DÉCLARATION DU 31 AOÛT

Peuple Congolais, 

Mes chers compatriotes,

Le pouvoir de fait de Brazzaville, par ses voix autorisées, s’est adressé à la nation le 14 aout 2019. Comme il fallait s’y attendre, la forme solennelle et les apparences de sérénité ont été déployées pour faire illusion sur la situation réelle du pays et le quotidien des congolais.

A ces efforts pour tromper la communauté nationale et internationale, nous opposons la vérité ; d’abord la vérité sur la situation économique du pays, ensuite celle sur les institutions et la crise politique.

Qu’il souvienne à la conscience nationale que le pouvoir de Brazzaville s’est maintenu par la brutalité des armes pour éviter que le pouvoir issu de l’alternance pacifique ne découvre et ne dévoile l’ampleur des crimes économiques et financiers commis au cours des mandats achevés. 

Moins d’un an après la forfaiture constitutionnelle, le pays s’est retrouvé dans un marasme économique et financier sans précédent et les congolais ont été plongés dans une détresse sociale indicible.

Aucun remède sérieux n’a été proposé. Comme dans l’affaire des disparus du Beach dans laquelle le jugement rendu reconnait un crime sans criminels, on a servi au peuple une crise sans responsables.

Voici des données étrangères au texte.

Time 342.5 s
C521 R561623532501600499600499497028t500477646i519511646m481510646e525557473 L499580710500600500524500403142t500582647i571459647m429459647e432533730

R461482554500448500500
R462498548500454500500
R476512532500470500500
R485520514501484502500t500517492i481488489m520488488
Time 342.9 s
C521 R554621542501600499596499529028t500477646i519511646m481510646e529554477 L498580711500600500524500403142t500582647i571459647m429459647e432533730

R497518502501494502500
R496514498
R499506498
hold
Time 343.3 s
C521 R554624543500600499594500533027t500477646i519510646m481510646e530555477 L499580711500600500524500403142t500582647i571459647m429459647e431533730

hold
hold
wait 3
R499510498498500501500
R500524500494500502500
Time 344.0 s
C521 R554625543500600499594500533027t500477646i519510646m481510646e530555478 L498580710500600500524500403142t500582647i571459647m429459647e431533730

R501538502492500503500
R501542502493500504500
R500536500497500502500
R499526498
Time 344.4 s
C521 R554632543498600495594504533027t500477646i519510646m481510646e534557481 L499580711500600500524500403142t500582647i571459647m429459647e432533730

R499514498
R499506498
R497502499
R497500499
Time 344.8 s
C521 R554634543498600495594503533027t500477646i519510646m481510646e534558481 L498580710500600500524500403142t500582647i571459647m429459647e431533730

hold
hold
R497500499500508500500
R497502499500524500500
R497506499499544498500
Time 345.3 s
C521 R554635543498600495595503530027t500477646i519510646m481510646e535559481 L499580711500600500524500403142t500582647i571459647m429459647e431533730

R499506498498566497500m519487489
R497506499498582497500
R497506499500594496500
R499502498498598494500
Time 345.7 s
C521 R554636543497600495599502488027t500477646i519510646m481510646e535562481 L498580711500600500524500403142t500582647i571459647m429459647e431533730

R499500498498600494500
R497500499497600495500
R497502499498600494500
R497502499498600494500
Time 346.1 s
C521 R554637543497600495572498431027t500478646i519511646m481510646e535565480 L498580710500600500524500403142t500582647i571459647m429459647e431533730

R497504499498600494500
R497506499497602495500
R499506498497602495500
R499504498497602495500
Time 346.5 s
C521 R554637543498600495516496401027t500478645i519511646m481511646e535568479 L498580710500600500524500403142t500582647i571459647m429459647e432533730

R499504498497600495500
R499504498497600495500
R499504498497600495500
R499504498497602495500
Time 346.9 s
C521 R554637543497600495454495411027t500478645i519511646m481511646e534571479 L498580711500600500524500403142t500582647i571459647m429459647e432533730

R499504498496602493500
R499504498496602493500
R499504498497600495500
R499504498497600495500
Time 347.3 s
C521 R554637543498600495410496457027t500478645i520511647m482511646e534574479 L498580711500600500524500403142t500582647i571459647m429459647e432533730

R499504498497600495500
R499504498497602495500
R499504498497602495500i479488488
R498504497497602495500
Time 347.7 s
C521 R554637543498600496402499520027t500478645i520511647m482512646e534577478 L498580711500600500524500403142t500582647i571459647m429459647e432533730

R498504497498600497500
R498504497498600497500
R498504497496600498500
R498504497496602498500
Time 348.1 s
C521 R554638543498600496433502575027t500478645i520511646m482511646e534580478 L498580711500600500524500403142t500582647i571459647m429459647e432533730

Le Congo ploie encore à ce jour sous le poids d’une dette qui ne peut être expliquée à l’aune des dépenses en capital de l’État, quelles que soient les extrapolations imaginables. Pendant ce temps, l’attention des congolais a été détournée vers un accord avec le FMI présenté comme une panacée.

En clair, la solution imaginée a été d’aller s’endetter davantage pour résorber la dette. Ceux qui trouvent du génie dans cette formule nous expliquent avec panache que c’est vers la rivière que le crocodile court se cacher de la pluie. Les bons entendeurs apprécieront que l’intelligence de toute une nation soit ramenée à celle du crocodile.

Au sujet de cet accord, qu’il nous soit permis de rappeler que notre pays a passé trois ans à quémander un peu plus de 240 milliards de francs CFA, une somme autour de 5% de notre budget annuel dans la décennie 2000-2010. Un peu comme si un travailleur qui gagne 100 000 francs par mois soit 1 200 000 francs par an passait trois ans à négocier un prêt de 50 000 francs. 

Pour rappel, en 2012, sur une simple demande verbale du président du Niger, le Congo avait mis à la disposition de ce pays la somme de 50 milliards de FCFA.

De même, une seule visite du président ivoirien en 2013 avait suffi pour que le Congo euphorique lui prête 100 milliards de francs CFA. Ironie du sort s’il en est, cette somme était destinée au paiement de la dette intérieure ivoirienne alors que dans la même période, des opérateurs économiques congolais étaient en attente de paiement de leurs créances, certains depuis plus de dix ans. Et ils attendent encore.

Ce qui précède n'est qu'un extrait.